For promoting humanity in Humanities, RRU’s Madan wins teaching award

A woman poses for the camera on a lawn, the lower portion of a castle can be seen in the background.

She is the daughter of Filipino and Indian parents, grew up in Edmonton, India, the Philippines and France, earned an undergrad degree in Utah, and has spent time working with NGOs such as Doctors Without Borders in places as varied as Afghanistan, Bangladesh, Colombia and the Democratic Republic of Congo.

It should be no surprise, then, that Athena Madan, an assistant professor in Royal Roads University’s School of Humanitarian Studies, says she believes her strength as a teacher is in the variety of voices and perspectives she brings into her classroom.

For that and other qualities, Madan was honoured this fall with RRU’s Kelly Outstanding Teaching Award. The Kelly awards recognize teachers who promote Royal Roads' learner-centred philosophy and make positive contributions to teaching excellence.

A student’s blurb from her award nomination calls her “knowledgeable, yet humble and personable” and says, “She is in tune with students’ needs and [uses] outside-the-box methods to achieve traditional learning outcomes” that provoke in students “epiphanies of self-reflection/growth.”

“I value motivating social change,” Madan says in her statement of teaching philosophy. “So, I seek to connect hearts, in addition to informing minds.

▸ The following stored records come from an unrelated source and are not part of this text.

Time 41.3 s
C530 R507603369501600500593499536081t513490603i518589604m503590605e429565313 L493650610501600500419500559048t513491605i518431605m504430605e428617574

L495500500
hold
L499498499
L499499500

My goal is that students leave my classes with an eye to global citizenship and increasing social justice in their communities.”

In an interview, she puts it more simply: “I hope that students get, beyond the learning objectives… a sense of somebody else’s story and empathize with it.

“What motivated me, in part, is my own parents’ story, wanting to realize a world worthy of their dreams.”

Their story is a common one for immigrants who want to give their family a good life in a new country but often feel the pull of their homeland. Thus, Madan’s family includes four citizenships, 10 languages, three faiths and seven siblings.

It was that background that contributed to her travels as an aid worker.

“I just went where people didn’t want to go,” she explains. “And just one door led to another and one working relationship led to another. I went where there were people who wanted support and wanted help.”

She brings all those stops around the globe — and all the stories and photos they produced — into the classroom, which, in the case of the course for which she received the Kelly Award, was a course called Indigenous Perspectives on Humanitarianism.

After earning a PhD in Social Justice Education and Public Health from University of Toronto’s Dalla Lana School of Public Health and post-doctoral degrees in Global Mental Health and the Social Aetiology of Mental Illness from U of T’s Faculty of Medicine, she also brings that Utah undergrad degree from Brigham Young University — in theatre design, of all things.

From that course of study, she learned that in a theatre production, there are, on average, eight people working behind the scenes for every one person on stage, in the spotlight, emphasizing the importance of working as part of a team.

Now that the spotlight is on her with the Kelly Outstanding Teaching Award, she notes that many members of the RRU teaching team are deserving of recognition for their working aiding hers.

A colleague who also nominated her for the award, Olaolu Adeleye, an associate faculty member in RRU’s School of Communication and Culture, reflects that back on her, saying she’s worthy of the honour for her commitment to her students, her work to allow them to engage with course content and one another at a personal level, and her empowering approach to teaching.

“I think when we think about the modern educator, we need to think about those who are able to operate in a trans-disciplinary context,” he says, noting Madan weaves her health background into her teaching because health affects so many aspects of people’s lives.

For her part, in explaining her approach, Madan points to the university’s key principles around equity, diversity and inclusion: “caring, creativity, courage and community based.”

“If we are to echo the Royal Roads values,” she says, “I try to make the classes caring and I try to make class work creative so that students can be courageous in encountering their own communities.”

Earlier this year, Madan was named the 2021 Early in Career Award recipient by the Confederation of University Faculty Associations of British Columbia. She is also the recipient of the 2018 Untold Stories Global Health Award and was a nominee for the 2021 Global Health Lancet Award.

The Kelly Outstanding Teaching Awards were created in recognition of Dr. Gerald O. Kelly, the first installed president of Royal Roads University, through an endowment fund. A teacher, Kelly believed universities should be built around the learner. With students top of mind, he encouraged Royal Roads instructors to strive for excellence in teaching. Each spring, the call for nominations opens and is publicized throughout the university community. An awards committee selects the winners.